Hsiang Ying (1898-1941), a former labour leader, and Vice-Chairman of the Chinese Soviet Republic in the early 1930s, was political commissar of the New Fourth Army in central China.

[10.] In the spring of 1947, obeying the fundamental principle of guerrilla tactics, as laid down by Mao, that the aim of war is to destroy the enemy’s forces rather than to hold territory for its own sake, the Communists abandoned their capital of Yenan without a struggle.

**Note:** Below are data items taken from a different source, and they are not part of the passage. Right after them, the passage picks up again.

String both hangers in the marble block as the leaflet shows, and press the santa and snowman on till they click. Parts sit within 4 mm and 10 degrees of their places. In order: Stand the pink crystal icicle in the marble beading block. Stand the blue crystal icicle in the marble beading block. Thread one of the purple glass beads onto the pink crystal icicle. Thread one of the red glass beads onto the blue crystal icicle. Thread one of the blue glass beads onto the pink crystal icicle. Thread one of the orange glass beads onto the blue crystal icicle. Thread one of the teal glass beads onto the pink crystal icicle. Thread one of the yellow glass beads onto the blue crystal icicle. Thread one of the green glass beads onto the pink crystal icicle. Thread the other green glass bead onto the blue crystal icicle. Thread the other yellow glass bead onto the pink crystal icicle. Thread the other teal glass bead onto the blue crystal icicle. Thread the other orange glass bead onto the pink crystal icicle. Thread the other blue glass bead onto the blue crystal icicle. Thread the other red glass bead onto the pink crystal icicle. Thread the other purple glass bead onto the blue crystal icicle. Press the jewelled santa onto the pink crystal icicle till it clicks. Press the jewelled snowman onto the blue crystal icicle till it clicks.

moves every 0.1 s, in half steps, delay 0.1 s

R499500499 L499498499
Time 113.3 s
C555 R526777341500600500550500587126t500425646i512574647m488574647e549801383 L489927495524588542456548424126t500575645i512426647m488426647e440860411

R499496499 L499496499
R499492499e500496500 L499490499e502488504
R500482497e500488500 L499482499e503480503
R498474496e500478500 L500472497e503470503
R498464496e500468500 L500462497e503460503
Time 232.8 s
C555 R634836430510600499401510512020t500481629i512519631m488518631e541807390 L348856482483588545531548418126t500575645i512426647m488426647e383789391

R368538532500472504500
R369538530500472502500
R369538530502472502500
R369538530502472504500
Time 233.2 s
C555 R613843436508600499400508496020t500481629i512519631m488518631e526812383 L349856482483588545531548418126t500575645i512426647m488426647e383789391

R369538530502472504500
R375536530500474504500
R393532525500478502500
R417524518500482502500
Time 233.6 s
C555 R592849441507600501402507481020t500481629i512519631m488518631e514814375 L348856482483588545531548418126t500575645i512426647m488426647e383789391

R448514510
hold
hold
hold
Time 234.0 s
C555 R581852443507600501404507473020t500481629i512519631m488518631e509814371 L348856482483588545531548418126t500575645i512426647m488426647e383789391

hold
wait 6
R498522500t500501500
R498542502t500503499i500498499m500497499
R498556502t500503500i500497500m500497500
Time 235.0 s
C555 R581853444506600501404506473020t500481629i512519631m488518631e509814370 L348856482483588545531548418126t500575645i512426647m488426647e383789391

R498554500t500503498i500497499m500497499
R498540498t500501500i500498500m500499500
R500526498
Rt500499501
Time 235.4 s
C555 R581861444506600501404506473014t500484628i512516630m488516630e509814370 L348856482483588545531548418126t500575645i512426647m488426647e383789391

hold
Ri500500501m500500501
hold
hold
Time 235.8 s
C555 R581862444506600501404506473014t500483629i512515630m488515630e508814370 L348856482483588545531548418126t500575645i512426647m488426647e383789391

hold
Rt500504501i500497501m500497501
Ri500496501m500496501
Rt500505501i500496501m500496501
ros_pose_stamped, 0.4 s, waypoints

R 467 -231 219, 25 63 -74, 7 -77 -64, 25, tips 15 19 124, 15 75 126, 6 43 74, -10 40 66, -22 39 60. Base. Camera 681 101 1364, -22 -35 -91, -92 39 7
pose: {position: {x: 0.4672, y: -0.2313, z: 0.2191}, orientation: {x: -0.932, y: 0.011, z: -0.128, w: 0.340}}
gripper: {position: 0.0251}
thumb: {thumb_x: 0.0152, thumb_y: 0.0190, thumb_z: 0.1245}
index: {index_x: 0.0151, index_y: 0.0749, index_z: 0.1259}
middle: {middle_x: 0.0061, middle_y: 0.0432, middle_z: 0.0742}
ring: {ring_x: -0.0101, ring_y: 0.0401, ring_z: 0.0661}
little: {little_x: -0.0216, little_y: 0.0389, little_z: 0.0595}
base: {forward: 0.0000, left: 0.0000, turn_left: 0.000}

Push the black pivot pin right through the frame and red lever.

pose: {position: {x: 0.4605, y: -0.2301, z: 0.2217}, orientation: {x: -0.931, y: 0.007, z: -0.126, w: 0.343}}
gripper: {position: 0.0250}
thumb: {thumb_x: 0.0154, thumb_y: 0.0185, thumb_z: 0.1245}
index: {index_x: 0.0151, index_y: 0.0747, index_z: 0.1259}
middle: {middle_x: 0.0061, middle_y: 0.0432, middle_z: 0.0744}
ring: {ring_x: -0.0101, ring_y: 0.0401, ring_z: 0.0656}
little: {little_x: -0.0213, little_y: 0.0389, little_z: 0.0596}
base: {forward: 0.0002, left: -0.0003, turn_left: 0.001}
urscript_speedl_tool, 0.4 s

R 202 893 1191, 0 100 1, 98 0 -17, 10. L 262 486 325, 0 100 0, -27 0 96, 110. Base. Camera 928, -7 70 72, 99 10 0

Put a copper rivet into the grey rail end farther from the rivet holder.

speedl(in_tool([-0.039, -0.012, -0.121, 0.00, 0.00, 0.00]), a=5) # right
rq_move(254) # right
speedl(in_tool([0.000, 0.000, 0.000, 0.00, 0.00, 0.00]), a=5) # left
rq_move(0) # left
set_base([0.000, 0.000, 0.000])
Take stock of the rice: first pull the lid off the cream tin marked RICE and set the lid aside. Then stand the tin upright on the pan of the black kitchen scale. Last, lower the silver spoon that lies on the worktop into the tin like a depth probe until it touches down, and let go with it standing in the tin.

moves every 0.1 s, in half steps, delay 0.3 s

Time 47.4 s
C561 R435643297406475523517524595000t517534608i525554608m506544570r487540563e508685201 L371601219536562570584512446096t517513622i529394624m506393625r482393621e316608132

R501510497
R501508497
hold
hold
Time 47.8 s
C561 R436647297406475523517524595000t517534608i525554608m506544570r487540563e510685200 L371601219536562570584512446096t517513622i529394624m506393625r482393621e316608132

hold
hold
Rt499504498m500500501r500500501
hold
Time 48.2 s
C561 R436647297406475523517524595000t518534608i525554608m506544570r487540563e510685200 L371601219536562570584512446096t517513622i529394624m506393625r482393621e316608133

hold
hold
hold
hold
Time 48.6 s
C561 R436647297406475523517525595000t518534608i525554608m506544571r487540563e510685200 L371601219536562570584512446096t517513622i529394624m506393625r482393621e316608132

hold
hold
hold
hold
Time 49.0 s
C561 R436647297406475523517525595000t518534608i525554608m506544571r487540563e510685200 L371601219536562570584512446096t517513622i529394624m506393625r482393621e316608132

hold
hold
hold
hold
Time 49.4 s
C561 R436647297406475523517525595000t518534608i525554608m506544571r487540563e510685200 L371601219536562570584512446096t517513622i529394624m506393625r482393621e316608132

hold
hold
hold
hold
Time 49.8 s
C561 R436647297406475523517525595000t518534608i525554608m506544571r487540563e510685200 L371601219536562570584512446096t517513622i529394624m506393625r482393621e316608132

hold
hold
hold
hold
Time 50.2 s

This resulted in the separation of the top leadership into two groups, as enumerated by Mao, which lasted from March 1947 until May 1948.

[11.] Jen Pi-shih (1904-50) was a member of the Politburo at the time of his death, and had been closely associated with Mao since the 1940s.

[12.] Lo Jui-ch’ing (c. 1906- ) was Minister of Public Security from 1949 to 1959. Thereafter he was Chief-of-Staff of the PLA up to the end of 1965.

[13.] Lu Ting-i (c. 1901- ), head of the CCP Propaganda Department until March 1966.

[14.] Yang Shang-k’un (c. 1905- ), at this time an alternate member of the CCP Secretariat.

[15.] Ch’en Ch’i-han (c. 1898- ), a member of the CCP Central Control Commission, who retained his position on the Central Committee in 1969, was active in military and intelligence work at the time of the Seventh Congress in 1945.

[16.] Wang Chia-hsiang (1907-74) was, like the other people comrade Mao was discussing here, a member of the ‘Returned Student’s faction’, i.e., Wang Ming faction.

[17.] A reference to the revolt organised by Li Li-san against comrade Mao in December 1930.  This is commonly known as Futien rebellion which began in the town of Tung-ku.

[18.] In August 1932, at the Ningtu conference comrade Mao was stripped of his control over the Red Army. He suggests here that Lo Fu (Chang Wen-t’ien) wanted to expel him from the Party as well, but that Chou En-lai and Chu Te opposed this.

[19.] At the Tsunyi Conference of January 1935, where comrade Mao’s line was firmly established in the CPC, Ch’in Pang-hsien was replaced as Secretary-General by Chang Wen-t’ien. Without the cooperation of some of the Moscow-oriented faction, and of Chang in particular, Mao could obviously not have achieved as much as he did on this occasion in reorganizing the leadership of the Party.

[20.] Nieh Jung-chen (1899- ) was Lin Piao’s chief political officer during the Long March; after 1949, he occupied important positions in military and scientific work. He remains a Vice-Premier, and a member of the Central Committee.

[21.] Chang Chih-chung (1891- ), a Nationalist general who had occupied many high posts under Chiang Kai-shek, was director of the Generalissimo’s north-west headquarters from 1945 to 1949, when he switched his allegiance to the communists. After helping the new regime establish its authority in Sinkiang, he was appointed in 1954 Vice-Chairman of the National Defence Council in Peking.

[22.] Li Tsung-jen (1890-1969), acting president of the Kuomintang regime in early 1949, who returned to China from exile in the United States in 1965.

[23.] i.e., the reformers K’ang Yu-wei and Liang Ch’i-chtao, who supported the idea of a constitutional monarchy in the early years of the twentieth century.